For a more in-depth explanation, also take a look at Sanh’s blogpost on DistilBERT!
3.6 ALBERT
Whereas RoBERTa focused on performance and DistilBERT on speed, ALBERT (A Lite BERT) is built to address both. Lan et al. (2019) from Google in their paper achieve better results with lower memory consumption and increased training speed compared to BERT. They claim that BERT is parameter inefficient and apply techniques to reduce the parameters to 1/10th of the original model without substantial performance loss. Building on the BERT architecture, the authors experiment with two methods to reduce the model size: factorized embedding parameterization and cross-layer parameter sharing. In addition, they improve the model training by changing the next-sentence-prediction task for sentence-order-prediction. They keep the same training data as BERT and DistilBERT.
-
Factorized Embedding Parameterization (Architecture): In BERT and subsequent models, the size of WordPiece embeddings and the size of the hidden layers is linked. Lan et al. argue that this is inefficient, because each of the two has a different purpose. WordPiece embeddings supposedly capture the general meanings of words, which is context independent, whereas hidden layers map the meaning dependent on the specific context. Hidden layers therefore are much more complex: they need to store more information and be updated more often during the training process. In ALBERT, Lan et al. decompose the large vocabulary matrix into two smaller matrices. Thereby, they separate the size of the layers and reduce the number of model parameters significantly.
-
Cross-Layer Parameter Sharing (Architecture): Another way to reduce parameter size is by parameter sharing across layers. Lan et al. try three different settings for parameter sharing: sharing the feed-forward network parameters, the attention parameters, and sharing both at the same time. Parameter sharing prevents the number of parameter to grow with the depth of the network. However, there is a payoff between the model size and its performance. The table below (adapted from Lan et al.) shows: the ALBERT model with no parameter sharing has the largest size of parameters and best performance across NLP benchmarks. As the number of parameters decreases (with increasing sharing of parameters), performance also decreases. Lan et al. prefer the gain in efficiency over the highest performance. Therefore, they decide to share parameters across both as a default.
-
Sentence Order Prediction (Training) (SOP): The authors of RoBERTa have already shown that BERT’s NSP might not be the best training task. Lan et al. have a hypothesis why this is the case: NSP aims to teach the model coherence prediction. However, whether two sentences succeed each other can also be predicted from their topics - which for the model is easier to learn and overlaps with the MLM task. Learning to decide whether sentences belong together based on their topics, therefore does not add predictive power. Lan et al. find another coherence training task, which is more different from what the model learns from MLM. They let ALBERT predict sentence order during the training. Now, coherence is separated from topic prediction. As the table below shows, this training task substantially increases the model’s performance.

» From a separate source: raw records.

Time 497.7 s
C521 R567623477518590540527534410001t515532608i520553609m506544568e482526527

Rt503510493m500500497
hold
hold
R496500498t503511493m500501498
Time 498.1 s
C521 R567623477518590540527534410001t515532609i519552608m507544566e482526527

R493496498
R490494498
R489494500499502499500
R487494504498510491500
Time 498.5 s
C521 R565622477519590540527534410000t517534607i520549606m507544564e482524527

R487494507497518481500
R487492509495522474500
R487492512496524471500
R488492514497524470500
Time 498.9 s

With these adjustments, ALBERT did manage to jump the GLUE leaderboard at the time of publication.
3.7 Comparing RoBERTa, DistilBERT and ALBERT
Summarizing the theory, each of the three presented BERT-based models has their own modifications and promises very good performances - which we will test in the next chapter. For easy comparison, we summarized the model differences in the table below (adapted and extended from Khan’s (2019) summary here.

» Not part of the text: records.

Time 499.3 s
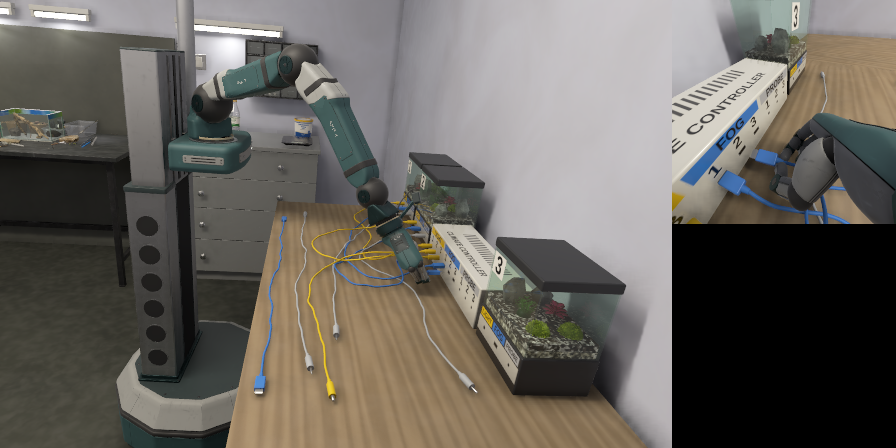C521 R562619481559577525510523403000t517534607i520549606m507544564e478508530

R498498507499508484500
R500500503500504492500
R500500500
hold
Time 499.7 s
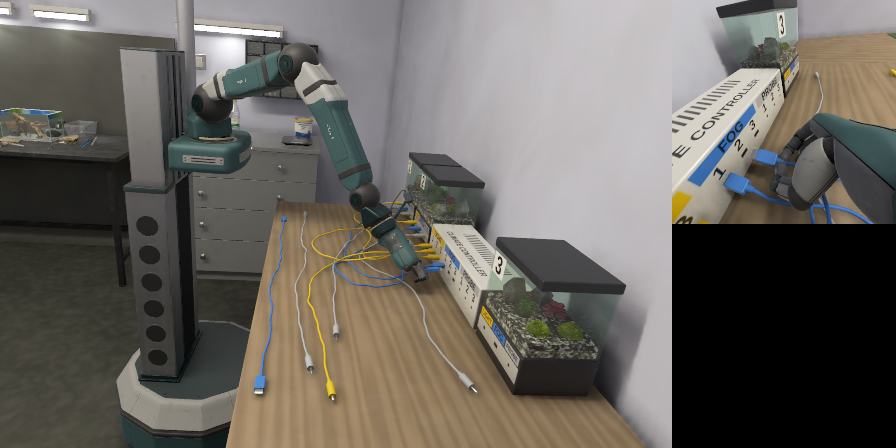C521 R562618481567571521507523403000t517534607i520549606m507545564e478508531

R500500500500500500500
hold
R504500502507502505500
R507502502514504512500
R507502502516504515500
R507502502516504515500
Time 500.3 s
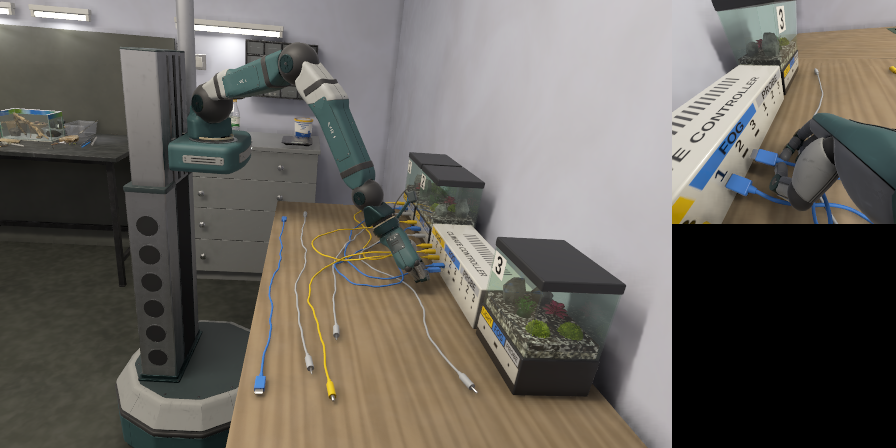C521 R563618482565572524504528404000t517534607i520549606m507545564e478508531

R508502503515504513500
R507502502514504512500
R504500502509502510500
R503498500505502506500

4. Application to Economic Policy Uncertainty
After understanding the transformer-based models in theoretical context, we apply them to our classification problem: to determine if there is economic uncertainty in newspaper articles with the aim of extending and improving the current classification methodologies. For this purpose, we use the package Simple Transformers, which was built upon the Transformers package (made by HuggingFace). Simple Transformers supports binary classification, multiclass classification and multilabel classification and it’s wrapping the complex architecture of all of the previously mentioned models (and even more!). SimpleTransformers requires only three essential lines of code to initialize, train and evaluate the model and obtain ready-to-go transformers. Using this package, transformer models can relatively easily be applied in research and business contexts - which we will subsequently demonstrate. For implementation, we recommend the authors’ blogpost as a starting point.
4.1. Data Preparation
4.1.1 Data Exploration
The original dataset we used was labeled and consisted of three columns:
(i) Article ID
(ii) Article - the newspaper articles in text format
(iii) label - a binary indicator showing if the article is related to economic policy uncertainty or not.

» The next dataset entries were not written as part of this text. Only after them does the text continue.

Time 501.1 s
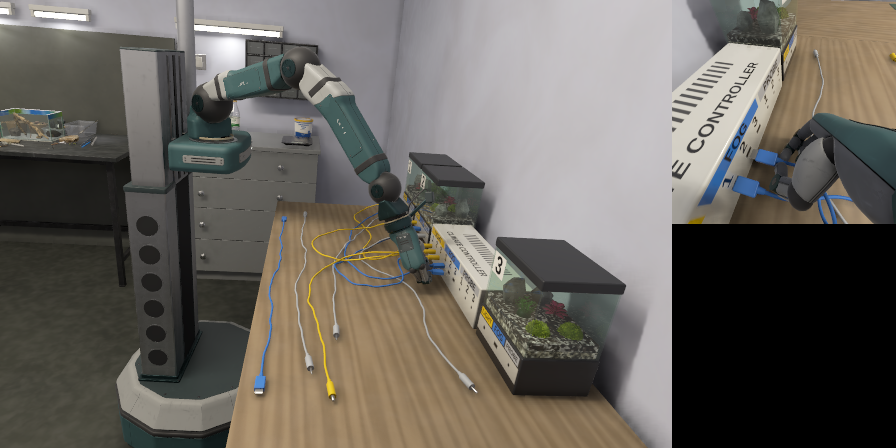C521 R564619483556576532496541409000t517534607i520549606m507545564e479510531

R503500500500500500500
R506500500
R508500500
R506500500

The entire dataset contains 50,483 articles and is imbalanced, with only about 5% of the articles being marked (1), related to economic policy uncertainty.
All articles are written completely in English. The average length of the newspaper articles is 534 words (after cleaning).
Overall, after removing punctuations, stop words and fixing the (i’d, she’d, etc), the following top words appear:
4.1.2 Data Pre-Processing
We applied the standard text cleaning procedures to the articles. All text was made lower case, punctuation removed, HTML links/email addresses removed. We also removed numbers.
Since the data originated from a replication of Baker et al.‘s methodology, the labeling of the data are assumed to come from the presence of either of the three words “economic” , “policy”, or “uncertainty”. Thus, we removed these words from the train set while considering the modeling part. In such scenarios, we believed that the presence of these three tokens while training would cause overfitting.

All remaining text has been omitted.